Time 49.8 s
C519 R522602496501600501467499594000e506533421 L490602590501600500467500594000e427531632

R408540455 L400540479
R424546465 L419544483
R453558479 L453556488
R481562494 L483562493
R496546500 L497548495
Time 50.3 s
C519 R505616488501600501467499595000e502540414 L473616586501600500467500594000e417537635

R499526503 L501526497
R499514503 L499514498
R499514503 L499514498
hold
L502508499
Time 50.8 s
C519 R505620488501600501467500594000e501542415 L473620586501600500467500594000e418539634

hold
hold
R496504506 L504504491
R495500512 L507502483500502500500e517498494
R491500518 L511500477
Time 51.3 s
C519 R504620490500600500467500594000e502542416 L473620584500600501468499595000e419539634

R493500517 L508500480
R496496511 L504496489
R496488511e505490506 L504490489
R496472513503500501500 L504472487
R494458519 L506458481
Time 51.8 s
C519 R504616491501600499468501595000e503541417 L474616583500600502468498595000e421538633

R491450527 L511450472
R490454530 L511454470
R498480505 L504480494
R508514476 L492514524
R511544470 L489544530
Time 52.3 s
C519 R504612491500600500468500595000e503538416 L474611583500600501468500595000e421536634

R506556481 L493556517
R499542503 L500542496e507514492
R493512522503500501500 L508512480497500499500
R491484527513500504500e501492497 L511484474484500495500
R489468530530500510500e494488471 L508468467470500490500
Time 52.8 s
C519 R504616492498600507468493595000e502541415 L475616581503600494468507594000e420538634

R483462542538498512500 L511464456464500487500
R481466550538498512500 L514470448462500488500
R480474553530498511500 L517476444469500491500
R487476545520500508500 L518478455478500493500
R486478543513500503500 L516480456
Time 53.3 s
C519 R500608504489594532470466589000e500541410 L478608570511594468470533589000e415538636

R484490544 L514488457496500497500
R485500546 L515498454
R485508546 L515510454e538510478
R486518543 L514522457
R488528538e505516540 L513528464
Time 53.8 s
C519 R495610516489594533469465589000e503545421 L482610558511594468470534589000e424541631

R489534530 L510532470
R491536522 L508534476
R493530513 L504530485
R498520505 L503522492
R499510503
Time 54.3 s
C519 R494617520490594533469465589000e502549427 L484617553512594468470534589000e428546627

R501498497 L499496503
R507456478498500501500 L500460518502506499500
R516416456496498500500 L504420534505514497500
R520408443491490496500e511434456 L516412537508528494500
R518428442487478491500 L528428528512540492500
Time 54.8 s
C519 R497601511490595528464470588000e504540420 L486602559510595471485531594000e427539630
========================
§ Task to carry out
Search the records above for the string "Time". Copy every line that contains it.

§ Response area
Time 49.8 s
Time 50.3 s
Time 50.8 s
Time 51.3 s
Time 51.8 s
Time 52.3 s
Time 52.8 s
Time 53.3 s
Time 53.8 s
Time 54.3 s
Time 54.8 s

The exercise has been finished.